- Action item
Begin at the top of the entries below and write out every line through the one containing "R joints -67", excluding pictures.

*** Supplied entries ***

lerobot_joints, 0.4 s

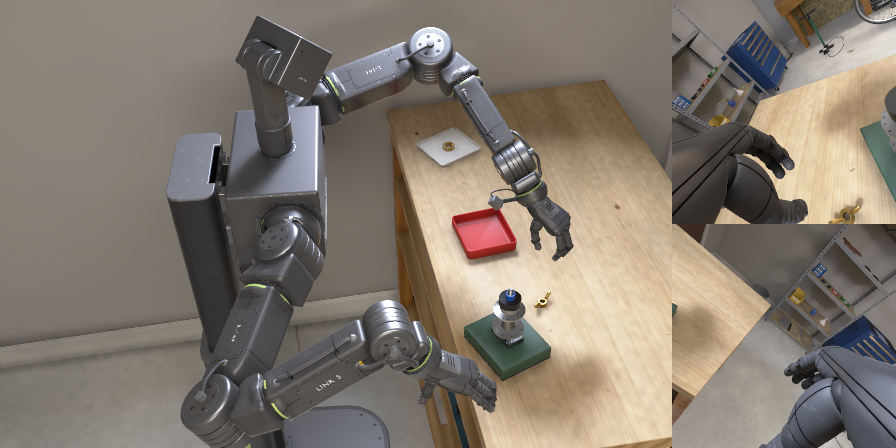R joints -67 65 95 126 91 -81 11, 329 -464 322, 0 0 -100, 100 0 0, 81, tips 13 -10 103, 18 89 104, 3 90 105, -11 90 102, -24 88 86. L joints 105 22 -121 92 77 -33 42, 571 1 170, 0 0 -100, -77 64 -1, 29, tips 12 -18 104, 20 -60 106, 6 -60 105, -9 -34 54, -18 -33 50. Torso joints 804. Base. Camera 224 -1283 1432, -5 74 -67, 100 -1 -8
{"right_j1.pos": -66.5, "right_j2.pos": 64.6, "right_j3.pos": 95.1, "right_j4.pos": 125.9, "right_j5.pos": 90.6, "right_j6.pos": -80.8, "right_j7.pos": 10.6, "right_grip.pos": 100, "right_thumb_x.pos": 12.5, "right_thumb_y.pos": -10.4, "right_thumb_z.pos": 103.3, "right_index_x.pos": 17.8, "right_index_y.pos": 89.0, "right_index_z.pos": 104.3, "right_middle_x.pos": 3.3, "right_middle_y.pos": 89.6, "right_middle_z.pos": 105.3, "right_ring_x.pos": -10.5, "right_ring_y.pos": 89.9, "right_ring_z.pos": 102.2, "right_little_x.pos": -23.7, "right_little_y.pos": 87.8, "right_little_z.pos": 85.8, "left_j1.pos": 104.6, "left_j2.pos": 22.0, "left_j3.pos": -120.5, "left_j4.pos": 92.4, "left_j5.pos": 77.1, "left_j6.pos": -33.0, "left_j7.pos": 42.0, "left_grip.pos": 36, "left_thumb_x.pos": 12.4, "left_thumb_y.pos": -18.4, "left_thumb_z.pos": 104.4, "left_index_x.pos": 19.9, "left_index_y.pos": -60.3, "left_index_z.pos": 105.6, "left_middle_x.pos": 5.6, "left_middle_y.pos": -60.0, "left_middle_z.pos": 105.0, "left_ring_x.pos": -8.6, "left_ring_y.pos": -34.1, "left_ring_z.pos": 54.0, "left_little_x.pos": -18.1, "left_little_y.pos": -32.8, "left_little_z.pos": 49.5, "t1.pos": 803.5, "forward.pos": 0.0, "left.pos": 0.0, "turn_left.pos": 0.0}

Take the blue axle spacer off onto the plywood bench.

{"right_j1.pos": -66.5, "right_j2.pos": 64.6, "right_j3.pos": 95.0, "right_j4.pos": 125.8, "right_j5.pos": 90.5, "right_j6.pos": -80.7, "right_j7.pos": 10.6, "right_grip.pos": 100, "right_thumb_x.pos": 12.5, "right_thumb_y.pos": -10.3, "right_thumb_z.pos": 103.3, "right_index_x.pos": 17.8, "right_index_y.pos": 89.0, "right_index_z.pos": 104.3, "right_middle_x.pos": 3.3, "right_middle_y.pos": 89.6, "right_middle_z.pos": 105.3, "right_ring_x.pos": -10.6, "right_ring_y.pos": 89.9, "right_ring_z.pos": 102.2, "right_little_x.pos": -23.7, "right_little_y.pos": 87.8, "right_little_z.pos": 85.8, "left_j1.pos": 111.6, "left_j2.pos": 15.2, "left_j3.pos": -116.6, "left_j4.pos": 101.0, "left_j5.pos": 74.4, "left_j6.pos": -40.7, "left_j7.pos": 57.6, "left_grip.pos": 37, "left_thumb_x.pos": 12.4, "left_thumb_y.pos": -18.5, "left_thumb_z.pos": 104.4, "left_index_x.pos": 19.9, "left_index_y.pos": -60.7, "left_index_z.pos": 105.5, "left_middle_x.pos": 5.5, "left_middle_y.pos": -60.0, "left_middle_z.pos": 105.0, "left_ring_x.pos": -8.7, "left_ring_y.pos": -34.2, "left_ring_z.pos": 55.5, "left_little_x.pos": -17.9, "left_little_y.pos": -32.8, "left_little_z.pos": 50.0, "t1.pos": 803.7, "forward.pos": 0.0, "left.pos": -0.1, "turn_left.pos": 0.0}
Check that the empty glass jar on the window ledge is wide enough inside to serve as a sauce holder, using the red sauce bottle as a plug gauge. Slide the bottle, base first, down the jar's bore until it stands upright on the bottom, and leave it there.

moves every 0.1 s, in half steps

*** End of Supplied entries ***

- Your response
lerobot_joints, 0.4 s

R joints -67 65 95 126 91 -81 11, 329 -464 322, 0 0 -100, 100 0 0, 81, tips 13 -10 103, 18 89 104, 3 90 105, -11 90 102, -24 88 86. L joints 105 22 -121 92 77 -33 42, 571 1 170, 0 0 -100, -77 64 -1, 29, tips 12 -18 104, 20 -60 106, 6 -60 105, -9 -34 54, -18 -33 50. Torso joints 804. Base. Camera 224 -1283 1432, -5 74 -67, 100 -1 -8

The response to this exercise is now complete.